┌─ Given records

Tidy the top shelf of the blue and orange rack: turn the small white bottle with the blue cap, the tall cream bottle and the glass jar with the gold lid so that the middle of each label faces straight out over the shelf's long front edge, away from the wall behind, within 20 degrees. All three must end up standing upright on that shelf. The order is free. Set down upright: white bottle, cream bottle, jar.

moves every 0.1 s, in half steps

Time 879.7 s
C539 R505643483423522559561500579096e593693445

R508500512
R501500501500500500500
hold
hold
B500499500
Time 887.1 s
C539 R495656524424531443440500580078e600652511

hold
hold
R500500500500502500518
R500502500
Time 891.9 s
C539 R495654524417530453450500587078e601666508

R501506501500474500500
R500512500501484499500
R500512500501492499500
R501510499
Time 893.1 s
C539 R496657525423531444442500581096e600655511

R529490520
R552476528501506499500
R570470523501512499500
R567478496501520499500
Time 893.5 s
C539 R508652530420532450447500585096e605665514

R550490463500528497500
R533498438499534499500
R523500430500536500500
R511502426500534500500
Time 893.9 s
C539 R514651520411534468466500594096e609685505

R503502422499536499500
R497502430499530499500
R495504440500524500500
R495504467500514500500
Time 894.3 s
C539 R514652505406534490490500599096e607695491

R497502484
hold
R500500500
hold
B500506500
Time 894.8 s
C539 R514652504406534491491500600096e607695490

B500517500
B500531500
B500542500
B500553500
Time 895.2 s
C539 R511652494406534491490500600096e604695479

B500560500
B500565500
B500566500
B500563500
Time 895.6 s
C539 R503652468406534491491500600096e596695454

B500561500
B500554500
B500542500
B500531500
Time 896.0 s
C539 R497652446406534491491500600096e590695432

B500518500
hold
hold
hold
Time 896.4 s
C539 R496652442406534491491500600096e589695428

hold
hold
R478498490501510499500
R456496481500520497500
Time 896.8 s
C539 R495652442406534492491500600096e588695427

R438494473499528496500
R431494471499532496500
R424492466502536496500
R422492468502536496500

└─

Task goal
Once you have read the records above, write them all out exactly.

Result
Tidy the top shelf of the blue and orange rack: turn the small white bottle with the blue cap, the tall cream bottle and the glass jar with the gold lid so that the middle of each label faces straight out over the shelf's long front edge, away from the wall behind, within 20 degrees. All three must end up standing upright on that shelf. The order is free. Set down upright: white bottle, cream bottle, jar.

moves every 0.1 s, in half steps

Time 879.7 s
C539 R505643483423522559561500579096e593693445

R508500512
R501500501500500500500
hold
hold
B500499500
Time 887.1 s
C539 R495656524424531443440500580078e600652511

hold
hold
R500500500500502500518
R500502500
Time 891.9 s
C539 R495654524417530453450500587078e601666508

R501506501500474500500
R500512500501484499500
R500512500501492499500
R501510499
Time 893.1 s
C539 R496657525423531444442500581096e600655511

R529490520
R552476528501506499500
R570470523501512499500
R567478496501520499500
Time 893.5 s
C539 R508652530420532450447500585096e605665514

R550490463500528497500
R533498438499534499500
R523500430500536500500
R511502426500534500500
Time 893.9 s
C539 R514651520411534468466500594096e609685505

R503502422499536499500
R497502430499530499500
R495504440500524500500
R495504467500514500500
Time 894.3 s
C539 R514652505406534490490500599096e607695491

R497502484
hold
R500500500
hold
B500506500
Time 894.8 s
C539 R514652504406534491491500600096e607695490

B500517500
B500531500
B500542500
B500553500
Time 895.2 s
C539 R511652494406534491490500600096e604695479

B500560500
B500565500
B500566500
B500563500
Time 895.6 s
C539 R503652468406534491491500600096e596695454

B500561500
B500554500
B500542500
B500531500
Time 896.0 s
C539 R497652446406534491491500600096e590695432

B500518500
hold
hold
hold
Time 896.4 s
C539 R496652442406534491491500600096e589695428

hold
hold
R478498490501510499500
R456496481500520497500
Time 896.8 s
C539 R495652442406534492491500600096e588695427

R438494473499528496500
R431494471499532496500
R424492466502536496500
R422492468502536496500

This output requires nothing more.